ブラームスの《ラプソディ》第2番ト短調op.79-2は深刻な響き、低音域の独得の用法、沈痛な雰囲気を特徴としている。この面では極めてロマン主義的な作品ということになるが、他方、形式面ではほぼ標準的なソナタ・アレグロ形式として分析することが可能で、ブラームスの古典主義的側面を示しているともいえる。ここでアルゲリッチ(アルヘリチ)、ルプー、ポゴレリチの3人の演奏を聴き比べてみよう。
まず全体的な表現。アルゲリッチ(1960年録音)はロマン派的な雰囲気をよく出しており、多少のテンポのゆれ(アゴーギク)はあるものの音楽は自然に流れている。ルプー(1978年録音)は、あっさりしていて思い入れは少なく、この曲の深刻さはあまり強調されていない。これに対してポゴレリチ(1992年録音*)はこの3人の中でテンポのゆれがもっとも激しく、重苦しい雰囲気が強調されている。
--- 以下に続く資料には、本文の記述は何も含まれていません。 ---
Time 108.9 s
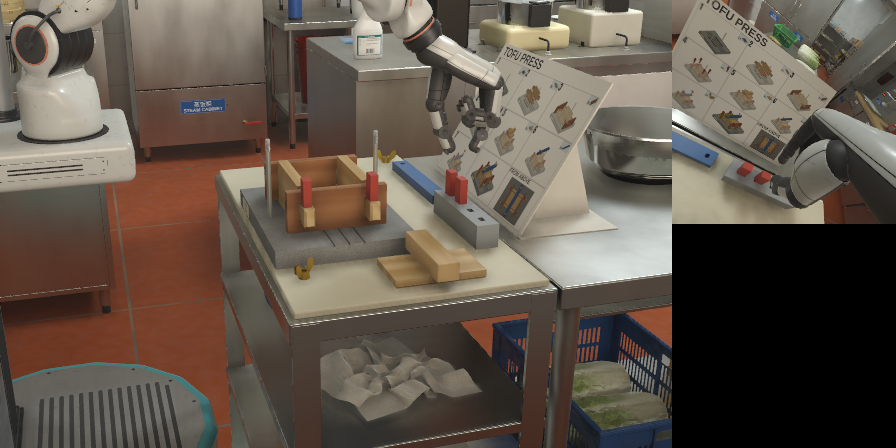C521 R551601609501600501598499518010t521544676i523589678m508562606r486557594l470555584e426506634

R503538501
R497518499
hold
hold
この3人、基本的なテンポ設定もさまざま。演奏時間で比較すると、ルプーの5分41秒がもっとも速めで、次いでアルゲリッチ6分27秒、ポゴレリチ8分21秒となる。ルプーとポゴレリチの差は大きい。しかもルプーがイン・テンポで進んで行くのに対し、ポゴレリチはときおりかなり音楽を停滞させる。特に展開部の最後で息の長いリタルダンドをかけていて、この先どうなるのか…と心配になるほどだ。「軽妙なブラームス」が好みの人にはルプー、「重厚なブラームス」が好みの人にはアルゲリッチ、ポゴレリチ、ということになるかもしれない。筆者はアルゲリッチをまず最初に聴いていることもあって、ルプーは軽すぎて物足りず、ポゴレリチは過剰、といった印象を受ける。
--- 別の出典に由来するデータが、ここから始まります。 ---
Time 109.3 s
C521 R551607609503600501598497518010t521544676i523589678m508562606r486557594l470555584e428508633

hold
演奏解釈の細かい点でも、それぞれ違いがある。特に考えさせられるのは第2主題(提示部では第14小節以降)の弾き方。アルゲリッチとルプーが控え目に、弱音で弾いているのに対し、ポゴレリチは決然とかなり強い音で弾いている。これはちょっと普通には聴かれない弾き方なので(ヘンレ版ではmpと指定されている)、ドキッとさせられる。よい意味での個性的解釈として評価するか、恣意的すぎると評価するか、意見の分かれるところだろう。
ただこの曲の雰囲気には合っているような気もするし、全体のまとめ方の点から見ても、ひとつの持って行き方として評価できるかもしれない。またポゴレリチは提示部の第2主題の後半で内声を強調して対旋律を浮かび上がらせている(再現部では、やっていない)。
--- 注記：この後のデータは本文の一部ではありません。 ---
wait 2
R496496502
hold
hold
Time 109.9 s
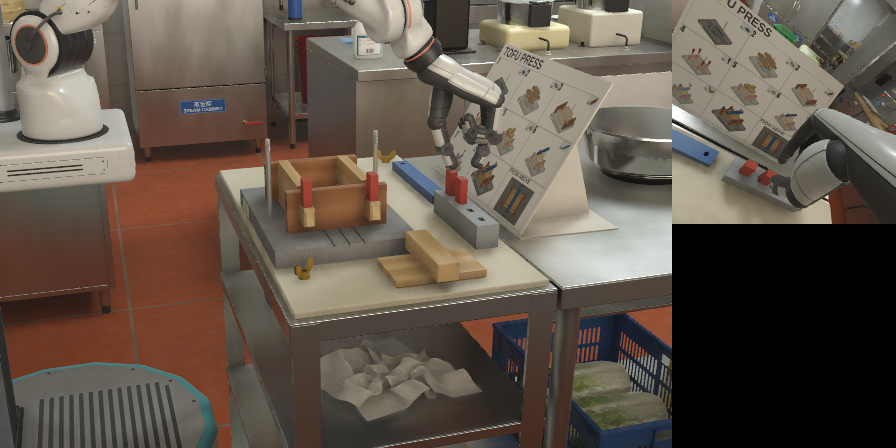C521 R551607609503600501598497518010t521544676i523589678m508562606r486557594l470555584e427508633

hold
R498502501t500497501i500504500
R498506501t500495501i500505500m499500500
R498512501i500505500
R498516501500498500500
この3人の演奏は同じであって同じではない。筆者の聴く限り、楽譜のレベルではこの3人の演奏は同一の音から成り立っており、その意味では同じ曲の演奏だ。しかしこの曲が音になり、聴き手の聴覚を経て聴き手に心理的作用を及ぼすところまでを考えると、とても同一の演奏とはいえない。
前述のように筆者は最初にアルゲリッチを聴いているので、どうもこれが基準になってしまっている。もし最初にルプーを聴いていたら、この曲をそれほど深刻な曲とは感じなかったかもしれない。逆にまず最初にポゴレリチを聴いたとすると、あまりに陰鬱でやりきれない曲という印象を持ったかもしれない。こういった点にこだわると、クラシックもジャズと同様、演奏まで含めないと評価できない、ということになるだろう。言い方を変えるなら、たとえば「ブラームスのラプソディが好き」と感じていても、それは正確には「アルゲリッチの演奏するラプソディが好き」ということで「ルプーのラプソディは嫌い」かもしれない、ということだ。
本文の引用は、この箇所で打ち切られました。